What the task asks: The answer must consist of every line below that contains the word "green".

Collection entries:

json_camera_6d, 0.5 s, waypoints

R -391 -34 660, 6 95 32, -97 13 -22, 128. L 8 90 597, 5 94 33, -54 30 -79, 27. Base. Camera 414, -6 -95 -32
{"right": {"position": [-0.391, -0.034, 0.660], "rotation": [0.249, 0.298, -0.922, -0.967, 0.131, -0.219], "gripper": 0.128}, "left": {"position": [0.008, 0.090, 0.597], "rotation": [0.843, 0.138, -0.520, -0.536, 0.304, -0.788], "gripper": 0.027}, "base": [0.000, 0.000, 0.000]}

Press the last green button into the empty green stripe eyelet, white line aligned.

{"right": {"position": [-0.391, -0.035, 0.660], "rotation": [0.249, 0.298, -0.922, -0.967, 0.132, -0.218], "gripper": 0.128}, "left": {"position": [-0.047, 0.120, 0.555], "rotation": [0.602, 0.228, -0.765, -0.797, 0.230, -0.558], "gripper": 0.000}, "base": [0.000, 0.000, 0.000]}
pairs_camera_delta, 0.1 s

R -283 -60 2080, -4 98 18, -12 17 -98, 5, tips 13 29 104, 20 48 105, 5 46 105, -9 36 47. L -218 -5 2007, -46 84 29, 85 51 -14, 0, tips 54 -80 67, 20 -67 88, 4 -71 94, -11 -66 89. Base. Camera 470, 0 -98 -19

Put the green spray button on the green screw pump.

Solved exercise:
Press the last green button into the empty green stripe eyelet, white line aligned.
Put the green spray button on the green screw pump.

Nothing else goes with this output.